On the 13th of September, the Central Bank of Nigeria (CBN) introduced new rules for interbank electronic fund transfers. These rules, which are to take effect from the 2nd of October, are aimed at curbing the widespread problems with electronic fund transfers which banks and their problems frequently encounter.

The issues covered by the new rules include banks’ failure to revert funds to their customers’ accounts when transfer transactions fail; customers or banks transferring money to the wrong accounts; and persons not returning funds after their accounts have been wrongly credited with. That’s a good fraction of the troubles you get with the banking transactions you do through mobile apps, USSD codes, ATMs and that difficult teller at your local bank. The new guidelines should help grant us some relief from these troubles.

If you’re interested in looking up the rules yourself, they’re contained in the circular published on the CBN’s website on September 14. Here we’ll give you a simplified rundown of these rules, and explain what they mean for you.

Some scenarios covered by the new regulations

  1. When banks make wrong transfers

A bank teller might type in the wrong digits while on the job. The result could be that there’s more money (or less) being transferred into your intended recipient’s account than you filled in your slip; or worse, the money could wind up in the account of a total stranger.

Current realities suggest that the erring teller could face a big fine or lose their job, especially if the bank is unable to recover the money. The new rules mean that they’re more likely to get the money back, and thus, less likely to face heavy consequences for this mistake. And maybe they could have it all sorted out before you know it ever happened.

The CBN now says that your bank can request the reversal of any wrongly executed transaction it has conducted on your behalf, from the recipient’s bank, and expect to get the funds returned within 14 working days of the transaction. The receiving bank can return the funds to your bank without informing the recipient, and your account will be re-credited with the funds.

However, the person who wrongly receives the funds your bank transfers from your account might take the money out before their bank gets notified of the error. In this case, their bank will inform them that they’ve received the money in error, and request that they return it. If they fail to do this in seven days, their BVN (Bank Verification Number) will be added to the banking industry’s watch list, and they’ll be reported to security agencies.

  1. When customer errors lead to wrong transfers

What happens if it’s you who transfers the wrong amount of money, or mistakenly send funds to an account you never intended to get it?

According to the CBN’s regulations, your options depend on whether you know the recipient, and if he or she is willing to refund without being pressed to do so. Of course, there’s the small matter of the banks deciding whether you did make an error with the transfer, but the guidelines assume that your bank accepts your claim.

If you know the recipient, you’ll be encouraged to settle the matter with them. But if you don’t know who the recipient is, or if he or she refuses to refund the money, you’re expected to report back to your bank about this. They’ll notify the recipient’s bank to request the refund from their customer. Both banks could also help mediate for a settlement between you and the other person. But if this too fails, your bank will take the radical option: they’ll place the recipient’s BVN on the banking industry’s watch list and report them to security agencies.
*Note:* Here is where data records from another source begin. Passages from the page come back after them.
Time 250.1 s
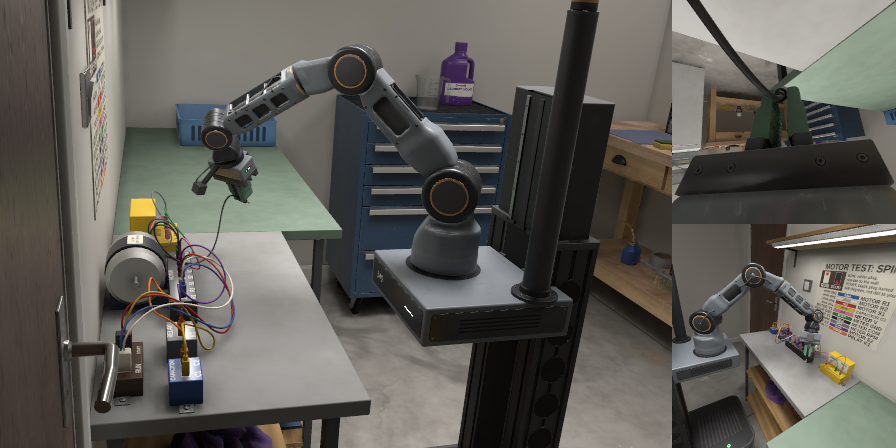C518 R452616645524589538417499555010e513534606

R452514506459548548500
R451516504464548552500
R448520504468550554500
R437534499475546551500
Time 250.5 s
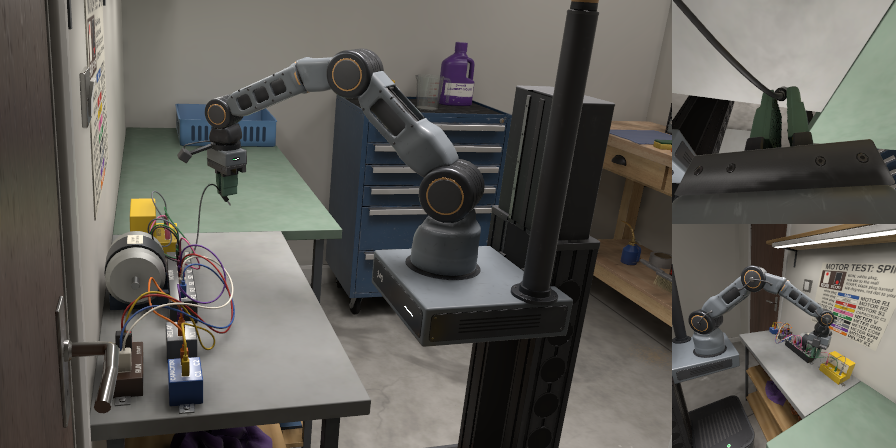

  1. When a transfer fails

You’ve almost certainly experienced the “hanging money” problem. Someone transfers some money to you; they call you up to tell you they’ve sent it to you, but your account doesn’t show it. Or it could be you who sends the money and doesn’t receive confirmation that it’s been received by its intended recipient.

What happens in cases like this is that the bank does receive the transferred value, but doesn’t “apply” it to your account (or the account you sent it to). This might happen when they have problems with their internal systems.

The new rule says that if banks don’t credit their customers’ accounts within 4 minutes of receiving a transfer, a fine of ₦10,000 will be exacted from them. The same fine also applies for money not returned to the customer’s account when a transfer fails (due to ‘network’ errors, for example), within 24 hours of this failure.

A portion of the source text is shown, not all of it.